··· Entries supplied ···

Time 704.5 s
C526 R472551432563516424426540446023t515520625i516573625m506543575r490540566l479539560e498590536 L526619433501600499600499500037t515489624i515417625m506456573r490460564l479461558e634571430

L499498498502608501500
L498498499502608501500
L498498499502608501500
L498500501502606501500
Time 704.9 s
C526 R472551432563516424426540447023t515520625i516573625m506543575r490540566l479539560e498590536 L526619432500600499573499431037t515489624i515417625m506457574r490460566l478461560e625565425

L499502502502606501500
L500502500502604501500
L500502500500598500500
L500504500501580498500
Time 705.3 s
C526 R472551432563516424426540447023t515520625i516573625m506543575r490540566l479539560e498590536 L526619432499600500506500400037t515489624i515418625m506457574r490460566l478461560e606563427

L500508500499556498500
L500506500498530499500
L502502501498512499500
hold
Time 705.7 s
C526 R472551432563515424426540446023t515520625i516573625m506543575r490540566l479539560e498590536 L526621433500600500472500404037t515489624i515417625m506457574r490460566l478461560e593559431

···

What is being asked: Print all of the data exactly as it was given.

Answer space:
Time 704.5 s
C526 R472551432563516424426540446023t515520625i516573625m506543575r490540566l479539560e498590536 L526619433501600499600499500037t515489624i515417625m506456573r490460564l479461558e634571430

L499498498502608501500
L498498499502608501500
L498498499502608501500
L498500501502606501500
Time 704.9 s
C526 R472551432563516424426540447023t515520625i516573625m506543575r490540566l479539560e498590536 L526619432500600499573499431037t515489624i515417625m506457574r490460566l478461560e625565425

L499502502502606501500
L500502500502604501500
L500502500500598500500
L500504500501580498500
Time 705.3 s
C526 R472551432563516424426540447023t515520625i516573625m506543575r490540566l479539560e498590536 L526619432499600500506500400037t515489624i515418625m506457574r490460566l478461560e606563427

L500508500499556498500
L500506500498530499500
L502502501498512499500
hold
Time 705.7 s
C526 R472551432563515424426540446023t515520625i516573625m506543575r490540566l479539560e498590536 L526621433500600500472500404037t515489624i515417625m506457574r490460566l478461560e593559431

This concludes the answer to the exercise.